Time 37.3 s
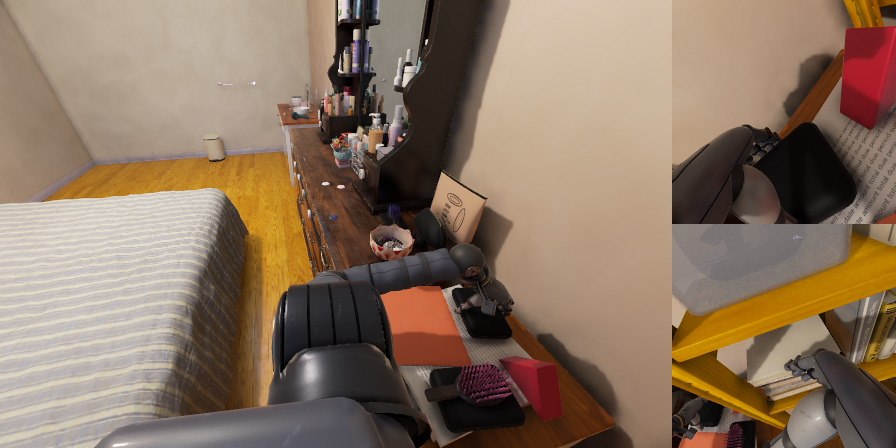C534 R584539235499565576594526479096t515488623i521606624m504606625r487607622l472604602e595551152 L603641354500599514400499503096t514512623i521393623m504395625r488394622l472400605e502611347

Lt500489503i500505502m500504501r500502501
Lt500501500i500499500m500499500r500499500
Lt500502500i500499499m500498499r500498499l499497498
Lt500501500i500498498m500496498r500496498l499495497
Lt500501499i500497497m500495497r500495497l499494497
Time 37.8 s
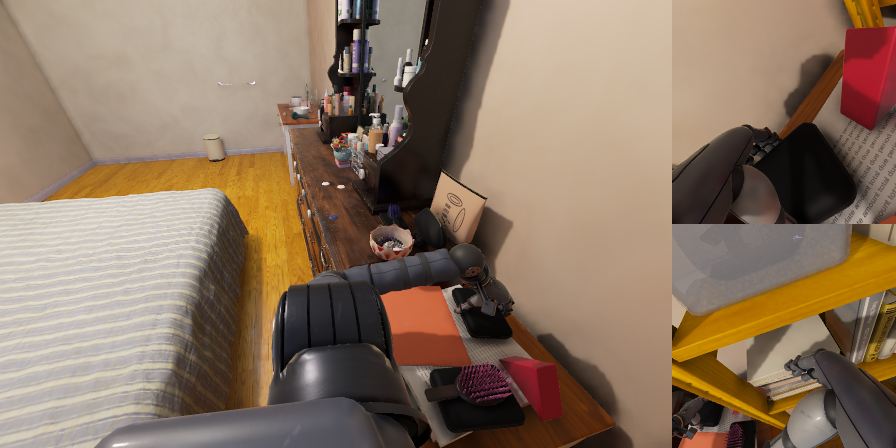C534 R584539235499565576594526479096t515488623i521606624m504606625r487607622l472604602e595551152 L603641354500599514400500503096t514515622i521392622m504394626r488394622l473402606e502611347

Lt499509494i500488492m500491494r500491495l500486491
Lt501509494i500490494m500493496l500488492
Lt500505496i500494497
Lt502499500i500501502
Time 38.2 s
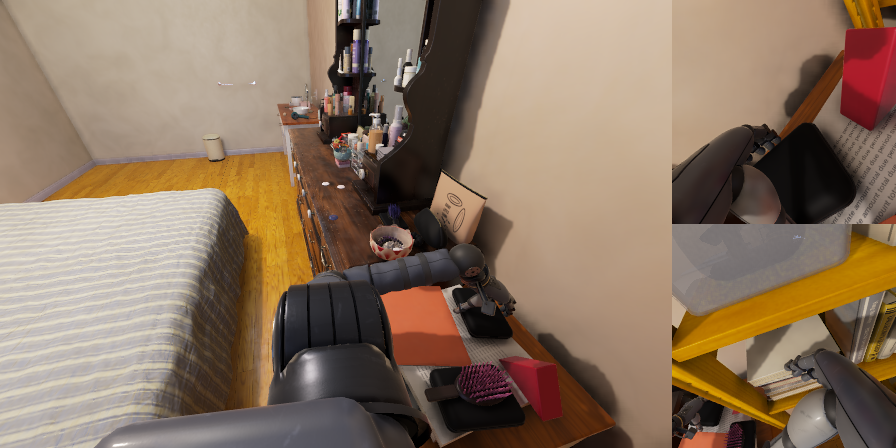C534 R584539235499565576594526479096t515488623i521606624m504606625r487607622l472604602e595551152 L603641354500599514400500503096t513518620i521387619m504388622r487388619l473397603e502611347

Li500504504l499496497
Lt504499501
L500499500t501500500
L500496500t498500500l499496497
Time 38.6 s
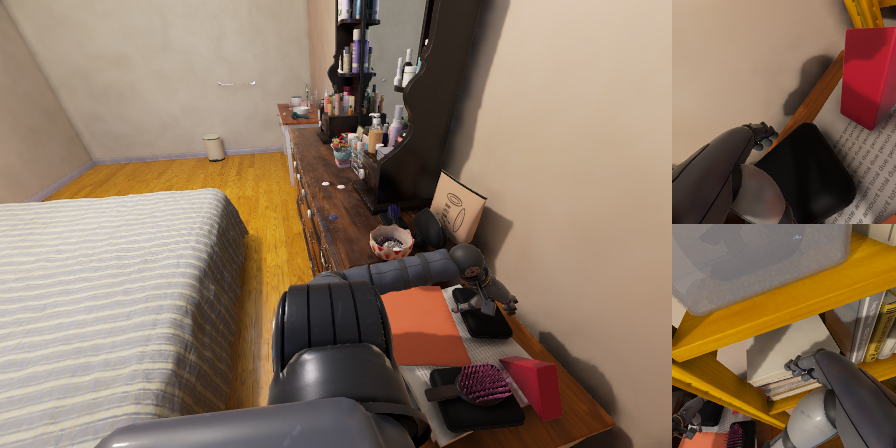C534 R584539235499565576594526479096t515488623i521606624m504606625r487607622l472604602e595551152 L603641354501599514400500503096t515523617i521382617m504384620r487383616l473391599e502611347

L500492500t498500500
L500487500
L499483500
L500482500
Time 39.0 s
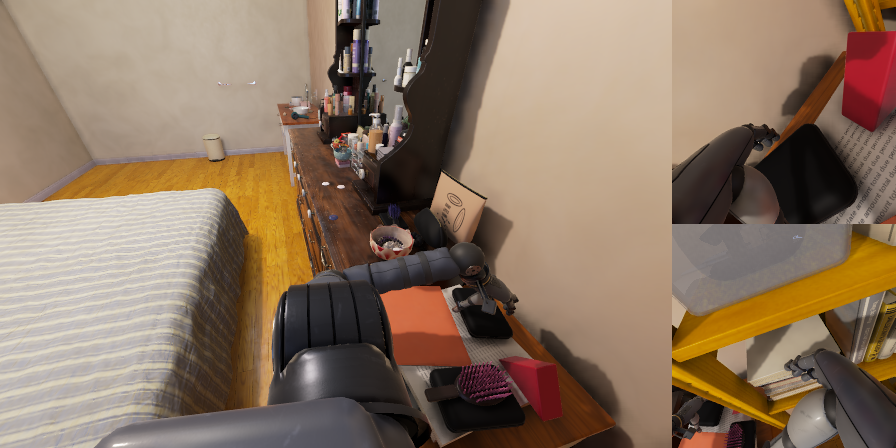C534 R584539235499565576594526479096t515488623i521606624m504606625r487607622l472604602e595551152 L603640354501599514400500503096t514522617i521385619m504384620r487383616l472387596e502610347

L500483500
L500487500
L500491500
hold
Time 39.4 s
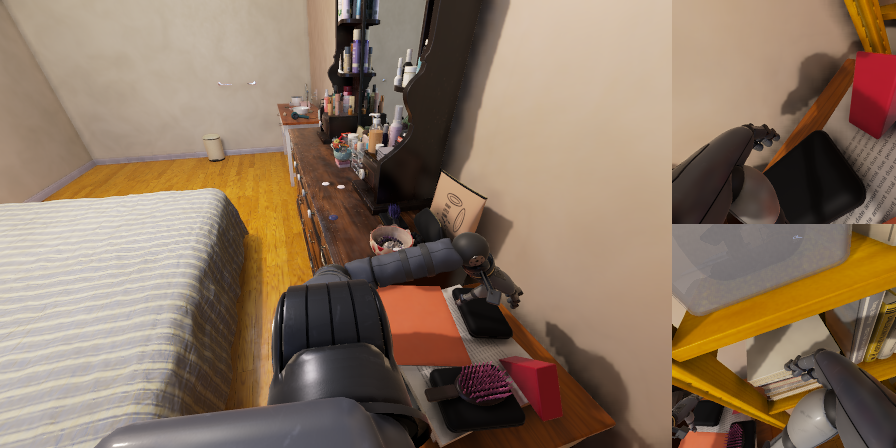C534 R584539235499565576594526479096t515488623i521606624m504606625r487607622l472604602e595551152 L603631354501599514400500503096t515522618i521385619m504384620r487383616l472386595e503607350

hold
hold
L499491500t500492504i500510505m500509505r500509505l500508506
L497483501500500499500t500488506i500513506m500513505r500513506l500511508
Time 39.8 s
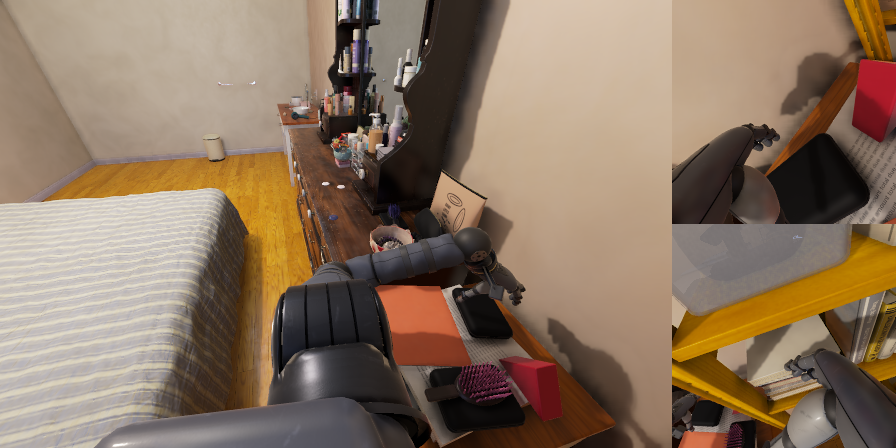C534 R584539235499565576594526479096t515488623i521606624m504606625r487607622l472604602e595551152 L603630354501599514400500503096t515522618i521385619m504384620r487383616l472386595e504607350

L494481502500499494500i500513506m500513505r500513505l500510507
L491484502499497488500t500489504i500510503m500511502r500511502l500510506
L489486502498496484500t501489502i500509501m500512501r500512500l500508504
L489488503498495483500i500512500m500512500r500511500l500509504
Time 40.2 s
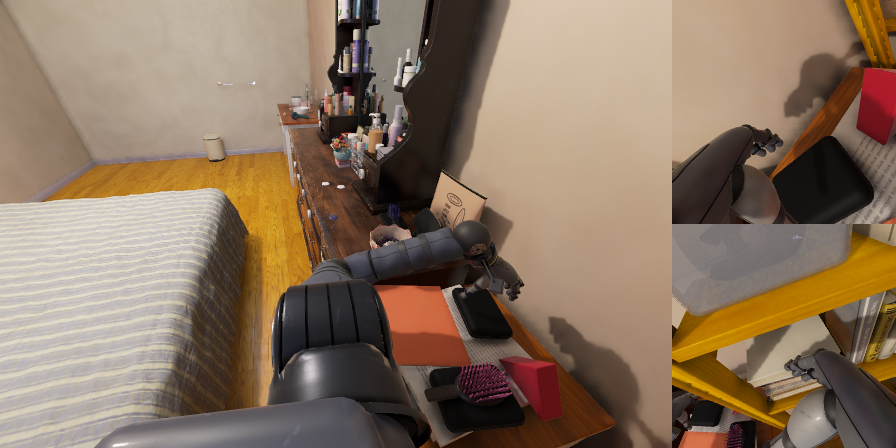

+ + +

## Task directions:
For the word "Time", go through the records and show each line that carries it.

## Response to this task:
Time 37.3 s
Time 37.8 s
Time 38.2 s
Time 38.6 s
Time 39.0 s
Time 39.4 s
Time 39.8 s
Time 40.2 s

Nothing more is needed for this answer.